The generic schema: types of action actually performed

The generic schema is still abstract. Each level is told apart by the following "type of action actually performed." As a cooking analogy: you judge skill not by whether someone can read out the recipe, but by tasting the dish they actually made. The judge checks whether at least one concrete action fitting the type can be drawn out in the interview. The crux: only when the verb of "what they actually did," not the adjective of "it went well" or "she was excellent," matches the type does the person go to that level. Why? Because anyone can voice a fine impression, but actions are hard to fake.

L1 (0,0) carries out a fixed procedure

Handled just that one case per the manual and wording. No reasoning from principle, no applying it elsewhere. One concrete event is enough as evidence.

L2 (1,1) bundles same-type cases

Noticed "this is that pattern I saw before" and handled several similar cases together. One concrete example plus a remark referring to the pattern is enough.

L3 (2,2) applies a principle to another field

Reasoned from principle ("the underlying intent is this") and applied it to a structurally different field. States the principle in why they judged so, and shows the application in the actual action. Must be backed by two or more different fields.

L4 (3,3) creates a new standard others use

Created a new principle or judgment standard itself, and others are using it. Reaches problems with no precedent. Backed by the fact that "others use it" and by artifacts (standard documents, teaching materials).

L / position	How to tell (type of action actually performed)	Backing / boundary condition
L1 (0,0)	Handled just that one case per wording and procedure; no principle, no application	One concrete example suffices
L2 (1,1)	Noticed "this is that pattern" and bundled several similar cases	One concrete example, pattern mentioned
L3 (2,2)	Reasoned from principle and intent and applied it to a structurally different field	Backed in two or more different fields (g greater than or equal to 1)
L4 (3,3)	Created a new principle or standard, and others are using it	Backed by others' adoption / artifacts (standards, materials)

The anchor table: fixing one ability by "sample statements"

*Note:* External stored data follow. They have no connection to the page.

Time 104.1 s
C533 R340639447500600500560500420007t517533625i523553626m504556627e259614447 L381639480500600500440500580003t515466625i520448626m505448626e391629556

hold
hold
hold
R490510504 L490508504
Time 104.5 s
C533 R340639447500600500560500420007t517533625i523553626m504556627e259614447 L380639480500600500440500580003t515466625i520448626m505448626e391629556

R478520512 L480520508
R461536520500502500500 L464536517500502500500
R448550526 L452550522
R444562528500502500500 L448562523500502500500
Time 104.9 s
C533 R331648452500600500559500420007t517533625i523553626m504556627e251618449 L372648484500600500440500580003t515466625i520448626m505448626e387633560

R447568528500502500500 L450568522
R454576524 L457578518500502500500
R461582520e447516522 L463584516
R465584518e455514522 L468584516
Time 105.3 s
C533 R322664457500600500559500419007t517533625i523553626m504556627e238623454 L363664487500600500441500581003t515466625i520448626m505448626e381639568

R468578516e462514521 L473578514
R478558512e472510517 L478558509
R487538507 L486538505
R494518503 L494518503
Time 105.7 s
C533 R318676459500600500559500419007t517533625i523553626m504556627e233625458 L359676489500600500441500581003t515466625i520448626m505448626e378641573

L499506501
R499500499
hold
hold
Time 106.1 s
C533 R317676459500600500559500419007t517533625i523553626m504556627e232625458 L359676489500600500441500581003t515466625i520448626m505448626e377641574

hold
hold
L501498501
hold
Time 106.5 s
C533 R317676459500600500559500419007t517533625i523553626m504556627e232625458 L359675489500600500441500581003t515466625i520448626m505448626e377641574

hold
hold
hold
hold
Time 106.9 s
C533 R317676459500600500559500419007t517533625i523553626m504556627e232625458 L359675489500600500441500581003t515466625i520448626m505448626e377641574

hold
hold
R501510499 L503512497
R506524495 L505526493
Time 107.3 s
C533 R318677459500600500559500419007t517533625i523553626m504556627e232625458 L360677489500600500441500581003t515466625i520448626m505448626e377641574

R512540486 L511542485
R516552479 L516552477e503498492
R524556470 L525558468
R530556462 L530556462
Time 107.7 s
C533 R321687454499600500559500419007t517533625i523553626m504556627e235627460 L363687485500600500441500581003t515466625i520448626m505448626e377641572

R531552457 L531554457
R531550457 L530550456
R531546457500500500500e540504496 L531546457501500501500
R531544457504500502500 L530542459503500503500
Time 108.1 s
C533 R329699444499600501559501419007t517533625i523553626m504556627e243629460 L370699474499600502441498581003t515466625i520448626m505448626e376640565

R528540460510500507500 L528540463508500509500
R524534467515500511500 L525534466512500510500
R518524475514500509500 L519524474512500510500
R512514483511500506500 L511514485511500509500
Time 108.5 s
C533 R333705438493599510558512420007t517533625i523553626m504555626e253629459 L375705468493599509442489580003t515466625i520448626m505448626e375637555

What turns the schema into a tool you can decide with, without hesitation, is a per-ability anchor table (a book of sample statements). An anchor is the "a statement like this means this level" reference point. Take "risk detection" as the example. The scene: in a drug trial, the main endpoint showed no difference, yet a promotional piece highlights the crossing point of that graph with an arrow. Seeing the same material, how does a reviewer at each level react? We fix the type of statement and the matching numbers (alpha, sigma, g) as samples.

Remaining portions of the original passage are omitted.